Travelers flying through major gateways can also use Odyssey’s airport guides when comparing routes and local logistics, including Los Angeles International Airport, Dallas/Fort Worth International Airport, New York JFK, Chicago O’Hare, Miami International Airport and Orlando International Airport.
Inbound travel is improving, but still fragile
The hotel forecast also reflects a complicated international picture. CoStar and Tourism Economics expect international inbound travel to the United States to increase 3.4% in 2026, a slight pullback from their earlier forecast. The report says improvement has been concentrated in Europe and Latin America, while Canada and Asia-Pacific markets remain weaker.
The U.S. government’s National Travel and Tourism Office also expects inbound travel to recover, though gradually. Its official forecast projects total international visitation to the United States will rise 3.2% to 70.5 million visitors in 2026, helped partly by the World Cup, and grow to 85.2 million visitors by 2030.
For U.S. hotels, that creates a balancing act. International demand can lift gateway cities, resort markets and luxury properties, but sentiment, currency pressure, entry-policy concerns and geopolitical headlines can still affect how quickly foreign visitors return. Domestic travel is therefore doing more of the work in many markets, especially as CoStar and Tourism Economics downgraded their U.S. outbound travel growth forecast from 4.6% to 3.8%, with more travelers expected to remain stateside.
What this means for summer trips
The practical takeaway is that the U.S. hotel market is stronger than it looked earlier in the year, but travelers should not read the forecast as one simple national price story.
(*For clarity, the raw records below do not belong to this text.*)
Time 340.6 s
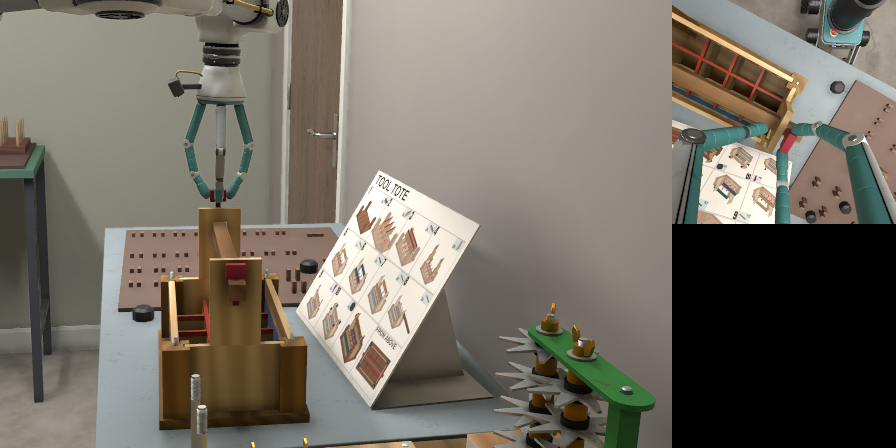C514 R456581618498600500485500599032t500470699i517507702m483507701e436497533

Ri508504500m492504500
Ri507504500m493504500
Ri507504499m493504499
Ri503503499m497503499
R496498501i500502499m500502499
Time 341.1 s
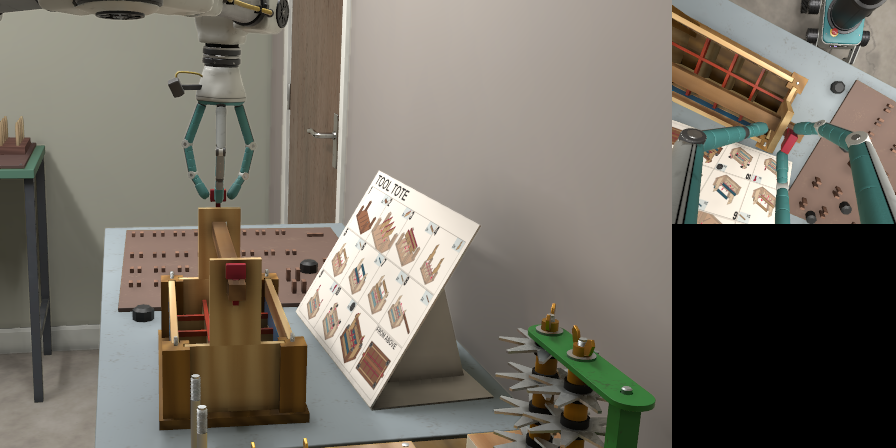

The pressure points are specific: upscale hotels, event-heavy weekends, resort markets, high-demand airport gateways and cities where group travel has returned.
For leisure travelers, booking refundable hotel options earlier can preserve flexibility while avoiding the worst of event-driven price spikes. For business travelers and meeting planners, the stronger group-demand data argues for earlier room-block decisions and more careful backup planning. For travel sellers, packaged trips may become more valuable when they help customers see the total cost of airfare, lodging, airport transfers and local transportation before demand peaks.
After a soft and uneven 2025, the upgraded forecast is a sign that U.S. travel demand has not disappeared. It has become more selective, more event-sensitive and more divided by traveler budget. That is a better environment for hotels than expected, but it also makes careful planning more important for anyone trying to keep a summer trip affordable.